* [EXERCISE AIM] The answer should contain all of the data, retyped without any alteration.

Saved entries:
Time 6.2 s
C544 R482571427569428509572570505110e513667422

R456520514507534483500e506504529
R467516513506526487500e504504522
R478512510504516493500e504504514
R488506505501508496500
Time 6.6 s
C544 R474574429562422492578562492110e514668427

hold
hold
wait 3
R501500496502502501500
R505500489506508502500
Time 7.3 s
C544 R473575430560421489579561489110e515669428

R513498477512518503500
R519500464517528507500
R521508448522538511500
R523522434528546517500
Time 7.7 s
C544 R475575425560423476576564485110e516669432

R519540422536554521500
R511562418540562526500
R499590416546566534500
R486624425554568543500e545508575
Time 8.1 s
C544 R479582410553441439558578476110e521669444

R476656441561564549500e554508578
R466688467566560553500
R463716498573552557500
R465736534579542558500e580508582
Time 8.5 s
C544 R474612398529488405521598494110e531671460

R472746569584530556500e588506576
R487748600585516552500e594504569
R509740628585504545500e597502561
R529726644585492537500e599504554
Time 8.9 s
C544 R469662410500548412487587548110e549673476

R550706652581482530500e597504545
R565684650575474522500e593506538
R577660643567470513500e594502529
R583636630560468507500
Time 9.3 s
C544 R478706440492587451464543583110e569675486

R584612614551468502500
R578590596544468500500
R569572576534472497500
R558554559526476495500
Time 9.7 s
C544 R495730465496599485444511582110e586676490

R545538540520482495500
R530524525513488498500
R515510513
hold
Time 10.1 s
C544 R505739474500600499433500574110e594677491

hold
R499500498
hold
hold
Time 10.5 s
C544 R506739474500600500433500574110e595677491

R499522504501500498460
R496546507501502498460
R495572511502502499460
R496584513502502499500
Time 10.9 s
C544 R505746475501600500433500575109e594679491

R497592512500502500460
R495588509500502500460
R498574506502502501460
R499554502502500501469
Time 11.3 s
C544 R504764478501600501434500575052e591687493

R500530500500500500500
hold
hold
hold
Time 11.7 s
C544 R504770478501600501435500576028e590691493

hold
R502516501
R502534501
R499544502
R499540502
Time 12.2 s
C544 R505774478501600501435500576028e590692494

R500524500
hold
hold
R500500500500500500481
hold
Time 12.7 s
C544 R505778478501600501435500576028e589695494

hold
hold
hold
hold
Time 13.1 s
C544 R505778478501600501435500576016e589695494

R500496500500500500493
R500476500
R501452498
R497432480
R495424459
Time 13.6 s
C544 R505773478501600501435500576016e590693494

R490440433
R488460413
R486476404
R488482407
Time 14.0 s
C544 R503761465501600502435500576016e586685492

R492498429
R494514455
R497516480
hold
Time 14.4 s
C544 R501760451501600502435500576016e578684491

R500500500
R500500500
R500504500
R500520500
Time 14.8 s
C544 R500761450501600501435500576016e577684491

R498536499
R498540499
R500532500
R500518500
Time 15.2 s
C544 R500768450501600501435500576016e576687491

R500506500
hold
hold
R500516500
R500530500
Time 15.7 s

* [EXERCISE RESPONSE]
Time 6.2 s
C544 R482571427569428509572570505110e513667422

R456520514507534483500e506504529
R467516513506526487500e504504522
R478512510504516493500e504504514
R488506505501508496500
Time 6.6 s
C544 R474574429562422492578562492110e514668427

hold
hold
wait 3
R501500496502502501500
R505500489506508502500
Time 7.3 s
C544 R473575430560421489579561489110e515669428

R513498477512518503500
R519500464517528507500
R521508448522538511500
R523522434528546517500
Time 7.7 s
C544 R475575425560423476576564485110e516669432

R519540422536554521500
R511562418540562526500
R499590416546566534500
R486624425554568543500e545508575
Time 8.1 s
C544 R479582410553441439558578476110e521669444

R476656441561564549500e554508578
R466688467566560553500
R463716498573552557500
R465736534579542558500e580508582
Time 8.5 s
C544 R474612398529488405521598494110e531671460

R472746569584530556500e588506576
R487748600585516552500e594504569
R509740628585504545500e597502561
R529726644585492537500e599504554
Time 8.9 s
C544 R469662410500548412487587548110e549673476

R550706652581482530500e597504545
R565684650575474522500e593506538
R577660643567470513500e594502529
R583636630560468507500
Time 9.3 s
C544 R478706440492587451464543583110e569675486

R584612614551468502500
R578590596544468500500
R569572576534472497500
R558554559526476495500
Time 9.7 s
C544 R495730465496599485444511582110e586676490

R545538540520482495500
R530524525513488498500
R515510513
hold
Time 10.1 s
C544 R505739474500600499433500574110e594677491

hold
R499500498
hold
hold
Time 10.5 s
C544 R506739474500600500433500574110e595677491

R499522504501500498460
R496546507501502498460
R495572511502502499460
R496584513502502499500
Time 10.9 s
C544 R505746475501600500433500575109e594679491

R497592512500502500460
R495588509500502500460
R498574506502502501460
R499554502502500501469
Time 11.3 s
C544 R504764478501600501434500575052e591687493

R500530500500500500500
hold
hold
hold
Time 11.7 s
C544 R504770478501600501435500576028e590691493

hold
R502516501
R502534501
R499544502
R499540502
Time 12.2 s
C544 R505774478501600501435500576028e590692494

R500524500
hold
hold
R500500500500500500481
hold
Time 12.7 s
C544 R505778478501600501435500576028e589695494

hold
hold
hold
hold
Time 13.1 s
C544 R505778478501600501435500576016e589695494

R500496500500500500493
R500476500
R501452498
R497432480
R495424459
Time 13.6 s
C544 R505773478501600501435500576016e590693494

R490440433
R488460413
R486476404
R488482407
Time 14.0 s
C544 R503761465501600502435500576016e586685492

R492498429
R494514455
R497516480
hold
Time 14.4 s
C544 R501760451501600502435500576016e578684491

R500500500
R500500500
R500504500
R500520500
Time 14.8 s
C544 R500761450501600501435500576016e577684491

R498536499
R498540499
R500532500
R500518500
Time 15.2 s
C544 R500768450501600501435500576016e576687491

R500506500
hold
hold
R500516500
R500530500
Time 15.7 s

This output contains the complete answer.